When we talk about adding fractions, the main goal is to combine two or more fractions into a single fraction. In order to achieve this, the fractions need to have the same denominator, which is also known as having a common denominator. In the given exercise, the fractions \( \frac{17}{y} \) and \( \frac{12}{y} \) already share the same denominator \( y \). This makes the addition process straightforward. To add fractions with the same denominator:

• Add the numerators together while keeping the denominator unchanged.
• For example, \( \frac{17}{y} + \frac{12}{y} \) becomes \( \frac{17+12}{y} \).
• You simply add the top numbers (17 and 12) and keep the bottom number (y) the same.

By following these steps, you'll learn that adding fractions isn't too daunting when you are dealing with common denominators. It simplifies the process and eliminates the need for complex calculations. Once you've added the numerators, you can then move to the next step of simplifying if needed.

The concept of common denominators is crucial when working with fractions, especially when trying to add or subtract them. A common denominator is a shared multiple of the denominators of two or more fractions. Having a common denominator allows you to easily combine fractions, as you only need to operate on the numerators. In the problem \( \frac{17}{y} + \frac{12}{y} \), the common denominator is \( y \). Both fractions already have \( y \) as their denominator, which simplifies our job significantly. When fractions share a denominator, like these ones:

• You don't need to alter or find another denominator, saving you time and effort.
• You can directly add or subtract the numerators, while the denominator remains the same.

Understanding common denominators is essential because when they aren’t common, extra steps are needed to find an appropriate denominator, often involving finding the least common multiple.

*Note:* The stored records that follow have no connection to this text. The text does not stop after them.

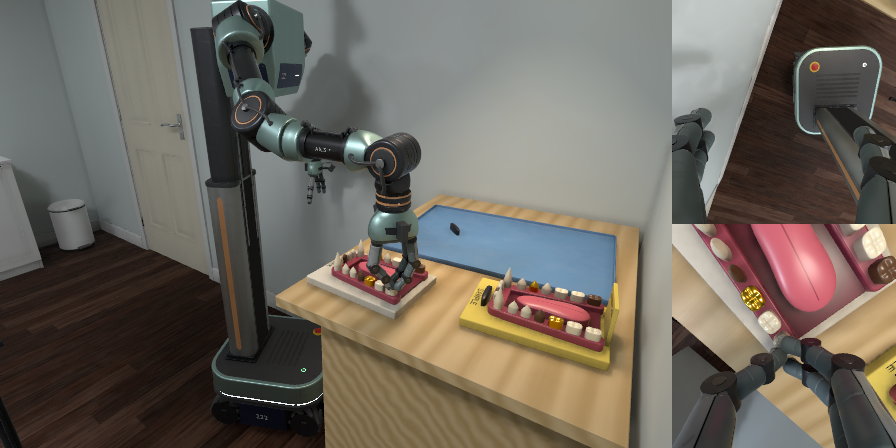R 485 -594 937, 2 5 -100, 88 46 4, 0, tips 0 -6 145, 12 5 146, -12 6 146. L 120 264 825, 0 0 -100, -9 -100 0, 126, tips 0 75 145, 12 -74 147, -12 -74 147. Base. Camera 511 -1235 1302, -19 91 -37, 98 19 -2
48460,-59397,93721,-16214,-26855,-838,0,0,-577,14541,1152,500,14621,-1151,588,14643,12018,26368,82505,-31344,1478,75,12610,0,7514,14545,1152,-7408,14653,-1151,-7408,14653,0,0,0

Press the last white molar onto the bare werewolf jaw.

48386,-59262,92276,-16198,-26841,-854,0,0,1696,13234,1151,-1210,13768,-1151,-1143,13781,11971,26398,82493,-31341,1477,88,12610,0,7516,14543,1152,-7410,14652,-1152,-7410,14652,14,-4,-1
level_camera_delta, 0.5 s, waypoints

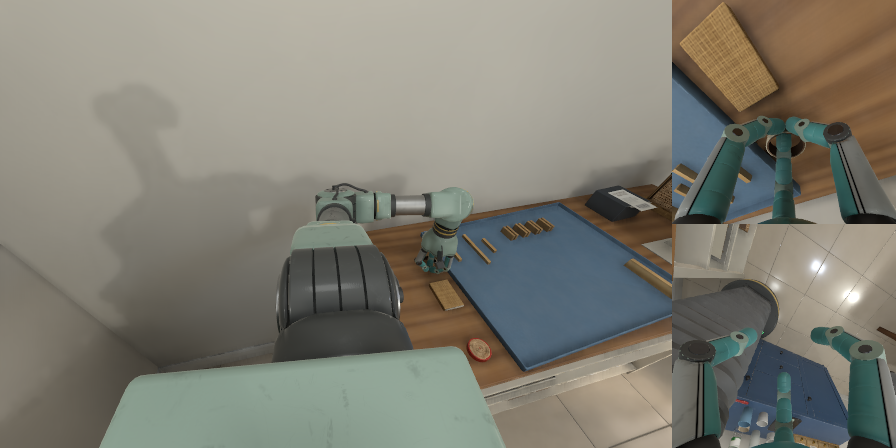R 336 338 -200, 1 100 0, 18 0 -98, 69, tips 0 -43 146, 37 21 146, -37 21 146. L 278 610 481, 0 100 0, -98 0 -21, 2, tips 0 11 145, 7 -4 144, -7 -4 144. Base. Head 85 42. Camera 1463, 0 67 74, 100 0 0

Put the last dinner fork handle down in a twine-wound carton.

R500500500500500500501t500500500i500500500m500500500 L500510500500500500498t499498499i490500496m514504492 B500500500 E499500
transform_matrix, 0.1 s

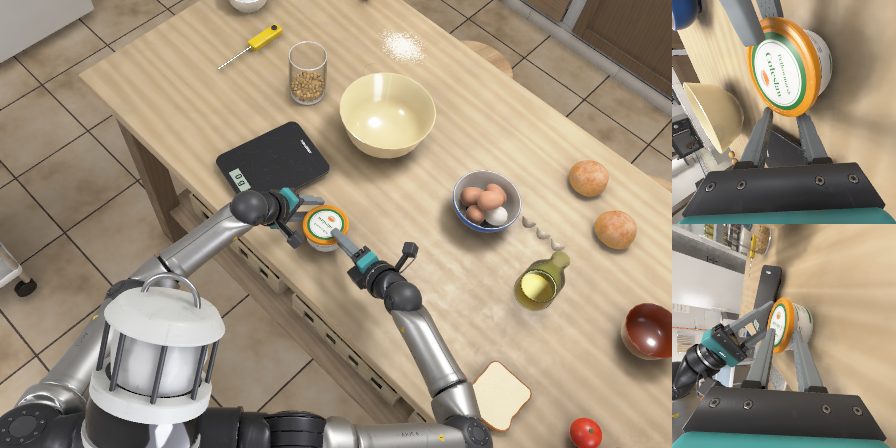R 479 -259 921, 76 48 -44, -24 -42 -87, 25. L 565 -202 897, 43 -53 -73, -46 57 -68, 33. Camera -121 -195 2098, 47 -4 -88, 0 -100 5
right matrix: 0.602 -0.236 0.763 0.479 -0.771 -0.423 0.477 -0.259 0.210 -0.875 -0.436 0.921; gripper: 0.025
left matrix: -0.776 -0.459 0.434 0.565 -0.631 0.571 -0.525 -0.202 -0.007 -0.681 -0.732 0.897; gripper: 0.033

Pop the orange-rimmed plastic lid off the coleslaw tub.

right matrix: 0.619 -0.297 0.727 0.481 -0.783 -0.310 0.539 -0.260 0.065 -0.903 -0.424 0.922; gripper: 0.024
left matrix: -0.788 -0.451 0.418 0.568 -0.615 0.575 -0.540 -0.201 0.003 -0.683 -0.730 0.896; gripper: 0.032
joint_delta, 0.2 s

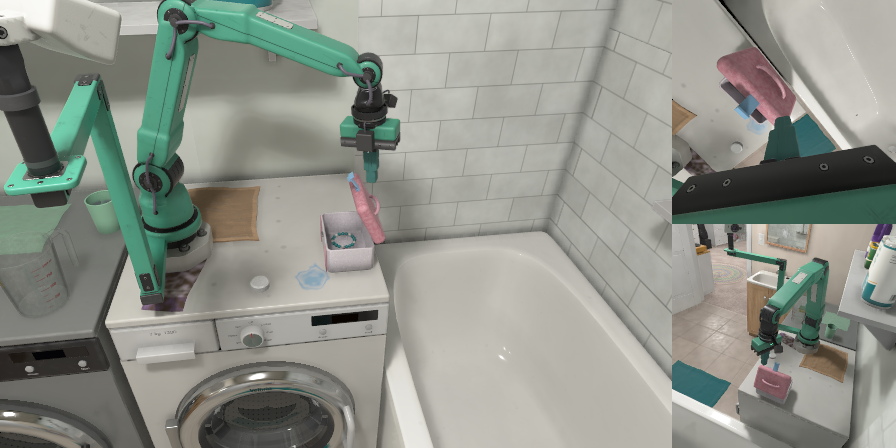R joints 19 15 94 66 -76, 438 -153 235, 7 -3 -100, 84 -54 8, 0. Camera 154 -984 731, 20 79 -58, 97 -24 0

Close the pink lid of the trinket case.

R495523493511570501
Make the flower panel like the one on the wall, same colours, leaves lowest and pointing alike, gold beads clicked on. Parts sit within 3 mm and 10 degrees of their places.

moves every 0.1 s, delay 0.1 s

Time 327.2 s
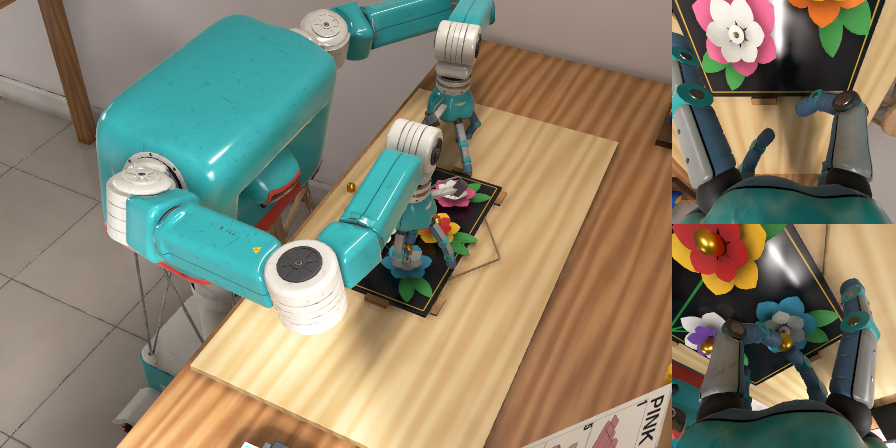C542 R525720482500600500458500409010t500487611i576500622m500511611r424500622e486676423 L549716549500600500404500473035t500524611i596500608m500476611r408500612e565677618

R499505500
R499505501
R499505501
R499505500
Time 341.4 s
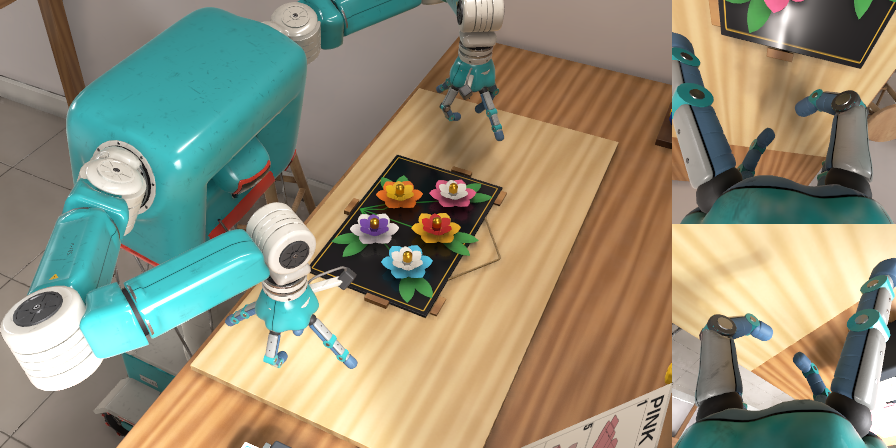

After adding or subtracting fractions, the next step is to simplify the result whenever possible. Simplifying a fraction involves reducing it to its lowest terms. This means finding the greatest common divisor (GCD) of the numerator and the denominator and dividing both by this number.In the context of our problem, once we've added the numerators to get \( \frac{29}{y} \):

• We check to see if there are any common factors between the numerator (29) and the denominator (y).
• Since 29 is a prime number and doesn't share any factor with \( y \) (apart from 1), the fraction is already in its simplest form.

Simplifying fractions is important because it makes the fraction easier to understand and use. It’s like cleaning up an equation to make it more presentable and functional.